К чести Бориса Владимировича надо сказать, что в те времена он не читал ни одной моей строчки. Не печатали.

Прогулка обрастала людьми.

Вышли с тропы на широкую расчищенную дорогу. Здесь оказалось несколько бородатых литераторов с палками в руках. Среди них самым бородатым и, так сказать, самым палкастым был Лев Зиновьевич Копелев. Копелев приветственно замахал палкой, Корней Иванович махнул своей палкой в ответ.

Скоро уже небольшая толпа ходила вокруг Корней Ивановича, а сам Корней Иванович двигался то к своему дому, то к Дому творчества писателей. Я шел чуть сбоку, чуть сзади. Лилипуты откипели во мне.

— Ташкент! — громко рассказывал Корней Иванович. — Там в баню рвались, как на концерт Шаляпина. Вставали в очередь за семь часов до открытия…

— Корней Иванович, — прервал его кто-то, — сегодня мороз. А ведь врачи вам запретили много говорить на морозе.

— Ну и что? — сказал Чуковский. — Я не вижу здесь врачей.

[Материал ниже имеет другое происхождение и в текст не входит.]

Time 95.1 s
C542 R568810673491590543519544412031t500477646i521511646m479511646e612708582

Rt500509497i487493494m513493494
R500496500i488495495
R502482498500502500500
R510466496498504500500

— Но все-таки… надо поберечься!

— Да ведь и рассказать кому-нибудь надо! Ну вас, лучше я дереву расскажу.

Он остановился и, слегка поклонившись заваленной снегом сосне, густо сказал:

— Слушай, Дерево!

Сосна дрогнула. С веток ее посыпался сухой снег.


Литераторы с палками отсеялись, разошлись, отпрощались. Мы с Корней Ивановичем остановились у крыльца его дома. Здесь, на деревянных столбах, наросли пуховые шапки снега.

— Вот смотрите, — сказал он и поднял палку. Мне показалось, что он сейчас ударит по снежной шапке, но он неожиданно ловко ткнул палкою в шапку.

— Это глаз, — сказал он. — А вот и второй. — И ткнул второй раз. — А уж это рот, нос, ухо.

Корней Иванович рисовал палкою и одновременно палкою же лепил из снега неведомую рожу. Все это напоминало детскую работу в стиле «точка, точка, огуречик…», пока Корней Иванович не сказал:

— Это ваш портрет.

— Как, то есть, мой?

— А так — вылитый вы! Ну ладно, не хотите — не надо. Вот сейчас усечем немножко этот снежный череп и добавим лукавства.

Лакированная черная палка легко рассекала ком, и откуда-то действительно явились лукавство в снежной роже и сказочность.

Мы вернулись в дом.

В прихожей Корней Иванович снял пальто, шапку-пирожок, вернее целый островерхий каракулевый пирог, уселся в кресло и, кряхтя, попытался снять валенки. Валенки не снимались. Корней Иванович и так и сяк подцеплял носком пятку, но носок с пятки соскальзывал.

— Позвольте, помогу.

— Не выйдет. Тут сноровка нужна. Есть у вас сноровка?

— Сноровки нету. Но позвольте попробовать.

— Извольте, пожалуйста, пробуйте.

Я схватился за валенок, дернул и чуть не свалил Чуковского на пол.

— Нет сноровки, — поморщился Корней Иванович. — Да вы полегче.

Чтобы половчей ухватить валенок, мне пришлось встать на колено.

— Вам не противно? — спросил Корней Иванович.

— Что такое?

— Да ведь вы стоите передо мной на коленях.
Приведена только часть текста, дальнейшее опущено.